The move has raised some concerns that the government is tightening its grip on the commanding heights of the economy. Jeffrey Woodruff, a director at Fitch Ratings, says: Is there something larger at stake, such as the new company's ability to take a share in Yukos assets?
Marshall Goldman, a professor of Russian economics at Wellesley College, was among several Russia-watchers who met president Vladimir Putin early last month. Goldman reports that Putin said Rosneft was not big enough to take over Yukos's oil assets, which will be auctioned this year to pay Yukos's tax bills. However, says Goldman, Rosneft and Gazprom probably will be big enough to absorb Yukos' assets.
But if the market was concerned, about state control of the energy sector, it didn't show it. The merger paved the way for the liberalization of Gazprom shares.
Vadim Kleiner, head of research at Hermitage Capital, says: It's the most significant piece of news in the stock market, other than Yukos, for the last two years.
At the moment, Gazprom shares trade in a two-tier structure. A limited proportion are available as ADRs on the New York Stock Exchange, while others are listed in Russia on the RTS. Foreign participation in RTS-listed shares is limited by the government.
The difference between the two prices is huge. At the moment, local shares cost $2.30 and ADRs cost about $33. But foreign investors can only invest in local shares through grey trading schemes provided by some local brokerages, who set up offshore structures that give the foreign investor the benefit of the local shares without ownership.
Because they are not strictly in the spirit of the law, such schemes are subject to political risk. In August, when a Duma deputy declared the schemes were illegal in a letter to the head of Russia's state security organization, the FSB, Gazprom lost about $6 billion in market capitalization in one day.
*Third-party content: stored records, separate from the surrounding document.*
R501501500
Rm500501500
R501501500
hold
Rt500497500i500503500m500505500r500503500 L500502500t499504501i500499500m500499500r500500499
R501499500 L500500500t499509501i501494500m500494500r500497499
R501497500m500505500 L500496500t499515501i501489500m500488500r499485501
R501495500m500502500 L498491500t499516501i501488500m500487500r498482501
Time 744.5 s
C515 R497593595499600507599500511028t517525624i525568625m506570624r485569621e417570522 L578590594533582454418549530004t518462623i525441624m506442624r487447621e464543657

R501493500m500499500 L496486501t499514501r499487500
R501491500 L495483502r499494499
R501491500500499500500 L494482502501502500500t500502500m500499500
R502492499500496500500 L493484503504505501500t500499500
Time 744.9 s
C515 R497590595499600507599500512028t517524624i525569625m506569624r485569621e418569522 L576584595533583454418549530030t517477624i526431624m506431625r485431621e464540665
The government has long said that it intends to give the market a boost by liberalizing Gazprom's share structure. But Putin has said a precondition is increasing the government's 39% stake in Gazprom to a controlling stake. It wants to swap Rosneft for 10.7% of Gazprom shares, which are held by the company's treasury.
Whether Rosneft is worth 10.7% of Gazprom shares is a moot point. Any analysts who think not are unlikely to complain loudly, given all the new business they will get from Russia's new blue chip.
Liberalization will attract new foreign capital into the company. The new share will be by far the largest stock in Russia, and one of the largest in the emerging market universe, pushing Russia's weighting in the MSCI index from 30 basis points to 300.
Putin has successfully balanced several aims consolidating state energy assets, creating a potential bidder for Yukos assets, and taking the stock market's mind off jailed oligarch Mikhail Khordorkovsky. Mikhail who? as one trader joyfully put it.
Meanwhile, Ukraine's efforts to set up a vertically integrated energy company have stalled. The Ukrainian government is worried about high oil prices, and about over-dependence on Russian oil companies like LUKoil and TNK-BP, who own many of its petrol stations.
A plan was floated in February to consolidate three oil refineries, Halychyna, Naftokhimik Prikarpattya and Ukrtatnafta, into Ukraine's largest oil company, Ukrnafta. The government owns 50% +1 share of Ukrnafta. The Privat Group, owner of Privatbank, owns about 42%.
Ukrnafta already owned 32% of Halychyna and 75% of Naftokhimik, and intended to buy a controlling stake in Ukrtatnafta and expand the number of petrol stations it controlled to 1,000 to rival the Russian firms' retail network.
However, last month the plan unravelled. Analysts say the presidential administration approved the deal, but it was blocked by the parliamentary deputy who controls the government's stake in Ukrnafta.
Dmitri Tarabakin, director of Dragon Capital, says: There are two governments in Ukraine the presidential government and the parliamentary government. The Privat Group is close to the former, but some deputies are against them. Tarabakin still expects vertical integration to happen. It's still a relatively new idea.